Terrie nimmt vorsichtig den Hut vom Kopf und setzt ihn auf eine Ablage neben der Tür. Sie ziehen sich die ascheverstaubten Jacken aus und hängen sie auf, während Biscuit zu der großen Hirschledercouch rennt, hochspringt, sich vier Mal um die eigene Achse dreht und dann mitten in einer Aschewolke hinlegt.
An den Wänden des Blockhauses hängen Tierschädel aller Art und aller Größen neben kleinen und großen Fotos von Kyle mit Terrie und auch von Terrie und Kyle mit einer Frau, die jünger als Terrie ist und die den beiden stark ähnelt.

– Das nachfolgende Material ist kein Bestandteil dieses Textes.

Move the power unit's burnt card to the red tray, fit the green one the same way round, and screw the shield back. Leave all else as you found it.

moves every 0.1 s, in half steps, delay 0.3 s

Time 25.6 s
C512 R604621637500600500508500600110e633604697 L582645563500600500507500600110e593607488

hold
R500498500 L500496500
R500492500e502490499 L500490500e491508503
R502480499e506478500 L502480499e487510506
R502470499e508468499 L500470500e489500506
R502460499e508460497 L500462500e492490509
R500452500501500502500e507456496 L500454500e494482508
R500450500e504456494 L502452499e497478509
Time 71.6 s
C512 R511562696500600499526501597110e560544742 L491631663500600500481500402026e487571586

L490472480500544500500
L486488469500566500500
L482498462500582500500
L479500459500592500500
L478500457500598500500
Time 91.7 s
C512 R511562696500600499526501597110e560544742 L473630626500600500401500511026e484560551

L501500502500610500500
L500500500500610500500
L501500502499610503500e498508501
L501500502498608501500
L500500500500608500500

Es sind auch viele Bilder dabei, auf denen Terrie Arm in Arm mit Stephie zu sehen ist; auf manchen ist Kyle mit dabei, auf anderen nicht. Offensichtlich ist das Blockhaus auch das Zuhause von Sheriff Stephie Stieglitz.
»Verpackt ihr denn gar nichts in Kisten?«, fragt Mikellson verwirrt, als er sich im Haus umsieht und nur ein paar Reisetaschen und Koffer neben der Tür gestapelt sieht, während der Rest der Blockhauseinrichtung genauso aussieht wie immer.
»Wozu denn?«, fragt Terrie resignierend. »Wenn der Supervulkan hochgeht, wird das Haus garantiert unter Metern von Asche begraben. Da ist es doch wohl ganz egal, ob nun alles in Kisten verpackt ist oder nicht. Wir werden ja schließlich nicht so bald wieder zurückkommen, falls überhaupt jemals.«
»Stimmt«, meint Mikellson und setzt sich an den Frühstückstisch der offen konzipierten Küche.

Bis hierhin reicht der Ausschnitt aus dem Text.